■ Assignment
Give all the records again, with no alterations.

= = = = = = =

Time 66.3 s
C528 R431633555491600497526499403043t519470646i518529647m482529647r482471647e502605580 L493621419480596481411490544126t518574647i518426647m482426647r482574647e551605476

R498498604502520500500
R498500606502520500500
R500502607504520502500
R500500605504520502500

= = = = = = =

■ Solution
Time 66.3 s
C528 R431633555491600497526499403043t519470646i518529647m482529647r482471647e502605580 L493621419480596481411490544126t518574647i518426647m482426647r482574647e551605476

R498498604502520500500
R498500606502520500500
R500502607504520502500
R500500605504520502500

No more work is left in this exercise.